Al final, después de tres largos días, llegaron a Pennal. Unas cabañas cónicas se apiñaban alrededor de la bahía. El légamo y las algas negras enrarecían el olor del aire, que apestaba a podredumbre marina; el hedor a pescado parecía impregnar la única posada. Olwyn y Branwyn durmieron bajo un techo de juncos y descubrieron los rigores de las camas de paja.
—Hay piojos, madre. Creo que prefiero dormir en la carreta —protestó Branwyn mientras se rascaba los brazos pálidos hasta dejarse arañazos rojos.
—Todos lo estamos pasando mal, hija. Pero mañana partimos tierra adentro, o sea que el aire debería de ser más clemente. No descansaré tranquila hasta que estemos bajo el techo de Fillagh. Envié un mensaje a mi padre para decirle que deseaba pasar la noche del solsticio en Caer Fyrddin, donde encienden una pira especial. En el pasado nunca le he dicho ninguna falsedad, de modo que a lo mejor lo engaño. ¡Reza por que crea mis mentiras! Si no…
Olwyn dejó la frase en el aire, para que su hija imaginara por su cuenta varias desagradables posibilidades. Branwyn, tumbada en su tosca cama, donde todo le picaba, maldijo el regalo del océano y los perjuicios que había causado.
En ese momento tan poco propicio, el niño decidió moverse en su vientre, girando las manos y los pies, empujando y pateando. Branwyn hizo una mueca y cambió de postura de golpe, indiferente a la incomodidad que pudiera sentir el bebé.
—¡Lo odio! ¡Lo odio! Espero que muera nada más nacer —rabió en voz alta—. Ningún hijo de demonio merece vivir. Su padre era un príncipe del mal, o sea que de esta criatura maldita no puede salir nada bueno.
Olwyn se horrorizó y se incorporó en la cama para poder observar la cara furiosa de su hija.
—No tientes a los dioses con tus amenazas absurdas, Branwyn. Si realmente ellos permitieron que un demonio te preñase, tienen un propósito que ninguna de las dos comprendemos. Los Antiguos no pueden tomarse a broma, como tampoco es posible regatear con ellos ni mentirles. Sobre todo, no toleran nuestros patéticos desafíos. Si el niño nace, has de criarlo, lo quieras o no.
Mientras Olwyn se tumbaba de nuevo en su cama infestada, Branwyn se metió el puño en la boca para acallar los sollozos. ¡No! Aunque los mares hirviesen y los dioses golpearan la tierra hasta reducirla a polvo ensangrentado, ni querría ni cuidaría a ese niño. Que lo criase su madre, porque ella ya había aprendido que la diosa era cruel y no sentía amor por las mujeres y los niños. ¿Acaso no tenía reparos en matarlos?

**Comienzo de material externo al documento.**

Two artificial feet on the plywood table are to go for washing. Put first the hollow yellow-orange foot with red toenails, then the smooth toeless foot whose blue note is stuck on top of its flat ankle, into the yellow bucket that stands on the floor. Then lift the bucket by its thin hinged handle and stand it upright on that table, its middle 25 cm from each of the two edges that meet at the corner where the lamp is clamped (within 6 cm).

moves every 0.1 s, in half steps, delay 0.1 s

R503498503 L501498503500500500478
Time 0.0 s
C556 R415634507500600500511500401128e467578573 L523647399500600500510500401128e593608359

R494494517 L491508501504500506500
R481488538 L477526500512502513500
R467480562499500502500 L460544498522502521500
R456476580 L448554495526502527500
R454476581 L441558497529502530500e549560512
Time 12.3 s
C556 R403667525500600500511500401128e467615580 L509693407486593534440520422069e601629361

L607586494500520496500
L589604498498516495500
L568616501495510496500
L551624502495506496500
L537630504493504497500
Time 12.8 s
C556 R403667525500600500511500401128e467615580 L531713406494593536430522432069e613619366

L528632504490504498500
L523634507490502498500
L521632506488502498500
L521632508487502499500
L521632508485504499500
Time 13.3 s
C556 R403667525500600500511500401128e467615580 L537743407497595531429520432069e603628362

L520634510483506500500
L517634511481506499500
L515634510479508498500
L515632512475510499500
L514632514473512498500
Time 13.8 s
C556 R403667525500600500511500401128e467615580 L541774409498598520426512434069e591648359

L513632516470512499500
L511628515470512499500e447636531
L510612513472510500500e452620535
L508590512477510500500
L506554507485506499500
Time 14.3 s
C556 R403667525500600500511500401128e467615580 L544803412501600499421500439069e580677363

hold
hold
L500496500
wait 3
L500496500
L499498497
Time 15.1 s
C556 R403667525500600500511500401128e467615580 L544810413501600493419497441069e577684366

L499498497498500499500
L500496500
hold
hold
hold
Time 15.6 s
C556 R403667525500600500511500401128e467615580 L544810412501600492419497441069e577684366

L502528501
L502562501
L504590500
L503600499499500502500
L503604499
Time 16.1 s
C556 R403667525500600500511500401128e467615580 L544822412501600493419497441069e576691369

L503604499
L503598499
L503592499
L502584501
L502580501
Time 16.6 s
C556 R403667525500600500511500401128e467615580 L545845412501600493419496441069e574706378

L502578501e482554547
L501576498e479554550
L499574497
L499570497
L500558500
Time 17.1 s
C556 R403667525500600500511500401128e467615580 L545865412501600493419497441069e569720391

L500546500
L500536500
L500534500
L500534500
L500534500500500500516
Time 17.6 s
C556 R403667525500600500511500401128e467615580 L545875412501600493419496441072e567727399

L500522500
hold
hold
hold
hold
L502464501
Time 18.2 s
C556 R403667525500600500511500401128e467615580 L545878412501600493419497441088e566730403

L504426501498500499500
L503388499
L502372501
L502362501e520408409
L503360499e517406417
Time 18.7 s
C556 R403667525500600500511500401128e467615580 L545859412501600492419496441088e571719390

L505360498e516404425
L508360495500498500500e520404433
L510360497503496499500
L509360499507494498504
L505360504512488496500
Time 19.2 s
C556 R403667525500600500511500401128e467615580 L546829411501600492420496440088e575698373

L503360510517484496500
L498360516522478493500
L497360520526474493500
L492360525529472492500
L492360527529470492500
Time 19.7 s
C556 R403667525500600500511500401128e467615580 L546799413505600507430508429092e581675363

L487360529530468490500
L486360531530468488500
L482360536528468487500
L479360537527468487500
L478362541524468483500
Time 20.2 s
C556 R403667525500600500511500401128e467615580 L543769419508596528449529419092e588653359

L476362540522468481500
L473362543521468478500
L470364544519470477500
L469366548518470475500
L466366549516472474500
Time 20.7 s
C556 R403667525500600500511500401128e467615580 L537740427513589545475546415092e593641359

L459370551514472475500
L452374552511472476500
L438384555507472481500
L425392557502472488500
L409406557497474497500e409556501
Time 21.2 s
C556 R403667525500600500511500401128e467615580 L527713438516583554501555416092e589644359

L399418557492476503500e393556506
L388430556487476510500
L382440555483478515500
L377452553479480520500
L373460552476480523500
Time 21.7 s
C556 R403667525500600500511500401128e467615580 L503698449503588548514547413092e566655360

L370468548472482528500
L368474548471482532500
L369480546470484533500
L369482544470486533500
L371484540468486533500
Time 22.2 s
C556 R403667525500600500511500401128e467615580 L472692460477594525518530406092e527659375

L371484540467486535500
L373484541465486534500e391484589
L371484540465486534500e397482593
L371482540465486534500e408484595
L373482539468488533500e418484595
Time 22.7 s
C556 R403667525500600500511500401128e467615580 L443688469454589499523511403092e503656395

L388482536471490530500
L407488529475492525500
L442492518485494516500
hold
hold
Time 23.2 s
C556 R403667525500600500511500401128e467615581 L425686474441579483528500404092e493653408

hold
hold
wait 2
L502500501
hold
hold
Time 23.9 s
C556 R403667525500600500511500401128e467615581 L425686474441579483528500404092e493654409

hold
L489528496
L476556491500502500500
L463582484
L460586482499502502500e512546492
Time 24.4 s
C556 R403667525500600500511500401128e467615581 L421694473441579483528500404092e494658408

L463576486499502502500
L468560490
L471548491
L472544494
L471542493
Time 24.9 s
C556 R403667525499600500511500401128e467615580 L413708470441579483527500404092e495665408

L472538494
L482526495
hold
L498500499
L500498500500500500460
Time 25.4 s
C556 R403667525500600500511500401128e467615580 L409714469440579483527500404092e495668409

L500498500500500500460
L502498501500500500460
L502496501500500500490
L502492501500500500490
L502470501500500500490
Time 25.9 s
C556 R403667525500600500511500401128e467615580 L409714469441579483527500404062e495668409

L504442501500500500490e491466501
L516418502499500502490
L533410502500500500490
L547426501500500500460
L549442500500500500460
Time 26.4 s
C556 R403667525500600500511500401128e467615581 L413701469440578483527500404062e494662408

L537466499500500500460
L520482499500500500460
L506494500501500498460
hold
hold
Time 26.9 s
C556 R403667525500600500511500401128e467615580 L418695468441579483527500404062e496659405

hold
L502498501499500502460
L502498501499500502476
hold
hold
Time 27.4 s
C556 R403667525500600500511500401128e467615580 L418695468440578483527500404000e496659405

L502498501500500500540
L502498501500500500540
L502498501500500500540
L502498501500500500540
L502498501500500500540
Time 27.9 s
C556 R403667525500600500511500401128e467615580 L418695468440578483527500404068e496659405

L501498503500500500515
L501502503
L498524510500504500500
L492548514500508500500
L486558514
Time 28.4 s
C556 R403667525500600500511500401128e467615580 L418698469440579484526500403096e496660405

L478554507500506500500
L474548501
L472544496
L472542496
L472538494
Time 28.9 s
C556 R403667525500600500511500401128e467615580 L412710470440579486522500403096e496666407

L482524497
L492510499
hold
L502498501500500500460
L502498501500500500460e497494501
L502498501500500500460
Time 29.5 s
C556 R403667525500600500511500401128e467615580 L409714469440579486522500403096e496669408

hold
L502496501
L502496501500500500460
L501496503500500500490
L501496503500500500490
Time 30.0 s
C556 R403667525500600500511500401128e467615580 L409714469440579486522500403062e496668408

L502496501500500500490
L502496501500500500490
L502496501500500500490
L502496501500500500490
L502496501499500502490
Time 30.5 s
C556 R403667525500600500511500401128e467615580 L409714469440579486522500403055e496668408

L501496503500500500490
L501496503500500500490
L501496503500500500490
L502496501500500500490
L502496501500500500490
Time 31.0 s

—Ojalá el desconocido me hubiese asesinado allí mismo, porque mató todo lo demás —susurró Branwyn a la capa doblada, que le hacía las veces de almohada en aquel cuartucho mugriento.
De repente Olwyn, que estaba a punto de dormirse, se puso alerta. Al oír las palabras ahogadas de su hija, el corazón se le detuvo por un agónico momento.
«¡Que los dioses nos protejan! ¡La violaron!»
Escuchó atenta; poco a poco se sosegó la respiración de su hija, que cayó en un sueño poco profundo y perturbado por unas pesadillas que sacudían su cuerpo menudo y frágil. Olwyn juró que haría cualquier cosa, y perdonaría cualquier cosa, con tal de que su hija aprendiera a reír otra vez.
Por primera vez, se preguntó si quizá no sería mejor para todos que el hijo bastardo de Branwyn muriera en el parto. Después, arrepentida, suplicó a Ceridwen y la Madre que perdonaran sus pensamientos impíos. Los dioses decidirían.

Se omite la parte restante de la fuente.